I don’t underestimate the sincerity of a quiet man. Ever since he was forced out of the Tory leadership, IDS has devoted much of his political time to the question of welfare reform. He has been widely commended for taking the problem seriously, and for developing a new approach within a centre-right framework.

IDS was also indisputably correct when he observed that under New Labour, income inequality in this country rose to the highest level seen since 1961, the first year for which calculations of the so-called Gini Coefficient are available.

But that is not the full story, of course. Look at the time series shows and you will see that the decisive transition between the relatively egalitarian postwar social democratic arrangements and the shocking degree of inequality we see today took place in the 1980s.

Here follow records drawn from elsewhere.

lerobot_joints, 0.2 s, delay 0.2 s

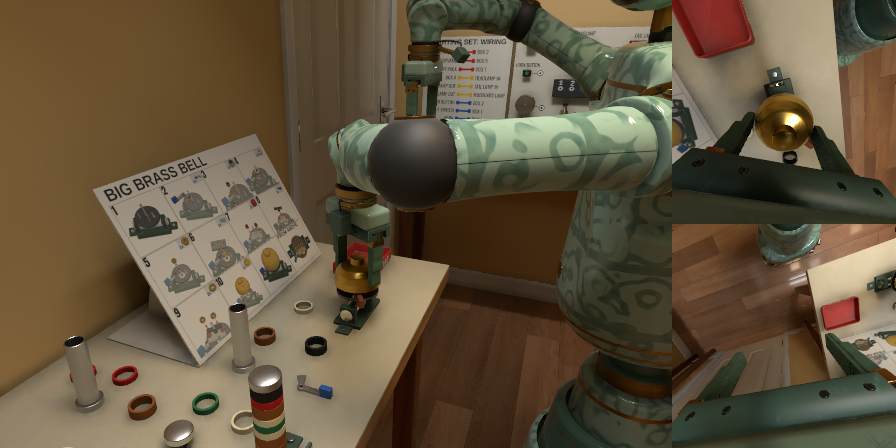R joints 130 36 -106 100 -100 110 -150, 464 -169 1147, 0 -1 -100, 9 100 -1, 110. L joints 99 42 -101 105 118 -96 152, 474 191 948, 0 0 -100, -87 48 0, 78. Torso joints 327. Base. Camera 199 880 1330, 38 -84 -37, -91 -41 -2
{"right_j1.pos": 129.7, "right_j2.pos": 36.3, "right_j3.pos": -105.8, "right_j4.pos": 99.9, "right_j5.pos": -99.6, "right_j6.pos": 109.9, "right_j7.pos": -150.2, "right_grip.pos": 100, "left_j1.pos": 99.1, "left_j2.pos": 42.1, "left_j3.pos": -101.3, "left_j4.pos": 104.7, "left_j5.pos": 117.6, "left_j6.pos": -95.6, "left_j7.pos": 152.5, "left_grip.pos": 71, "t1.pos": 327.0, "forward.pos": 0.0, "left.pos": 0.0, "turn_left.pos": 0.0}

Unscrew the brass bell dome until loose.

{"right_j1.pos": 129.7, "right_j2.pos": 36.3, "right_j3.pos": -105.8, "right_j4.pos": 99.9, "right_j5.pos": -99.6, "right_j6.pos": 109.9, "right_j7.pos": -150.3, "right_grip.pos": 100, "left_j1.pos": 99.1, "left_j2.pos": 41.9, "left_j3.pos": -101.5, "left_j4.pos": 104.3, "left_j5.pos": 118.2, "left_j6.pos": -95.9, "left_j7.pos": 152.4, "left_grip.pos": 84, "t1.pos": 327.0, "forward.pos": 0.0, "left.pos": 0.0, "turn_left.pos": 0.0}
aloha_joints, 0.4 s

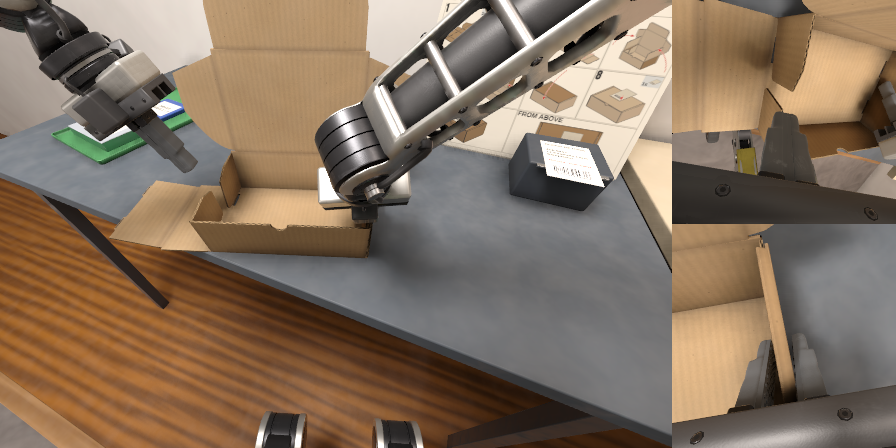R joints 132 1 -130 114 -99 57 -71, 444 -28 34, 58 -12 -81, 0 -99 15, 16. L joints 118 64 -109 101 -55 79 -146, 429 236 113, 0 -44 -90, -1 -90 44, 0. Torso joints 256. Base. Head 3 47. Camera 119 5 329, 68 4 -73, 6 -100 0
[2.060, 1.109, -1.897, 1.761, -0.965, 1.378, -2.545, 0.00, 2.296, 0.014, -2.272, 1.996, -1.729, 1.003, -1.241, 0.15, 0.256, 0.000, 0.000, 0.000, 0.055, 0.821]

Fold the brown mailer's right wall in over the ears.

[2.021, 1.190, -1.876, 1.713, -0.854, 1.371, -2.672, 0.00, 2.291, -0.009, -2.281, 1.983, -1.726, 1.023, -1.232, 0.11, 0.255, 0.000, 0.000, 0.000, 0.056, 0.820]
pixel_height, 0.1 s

In other words, the Thatcher years were the time when poverty exploded in Britain, and that was the entirely predictable outcome of measures enacted by a prime minister for whom IDS has repeatedly expressed his admiration. The Tories are the party that created mass poverty in its current manifestation.

New Labour did what it could, within the limitations of its timid political thinking, to change that state of affairs. The National Minimum Wage was a step in the right direction. I’m not sure which way Duncan Smith voted on that one. Perhaps he would care to remind us?

Tax credits and Sure Start should also be numbered among the achievements of the Blair and Brown administrations. Nevertheless, inequality continued to grow, as is unsurprising under a government that boasted of being intensely relaxed about people getting filthy rich.

The Coalition can fairly be asked to be judged on its record, and we do not yet have any meaningful statistical indicators to prove the argument one way or another. But a platform that includes a three year freeze in child benefit, the abolition of baby bonds, hundreds of thousands of public sector redundancies and a housing benefit cap does not exactly establish Cameron and Clegg as the legitimate successors to Robin Hood.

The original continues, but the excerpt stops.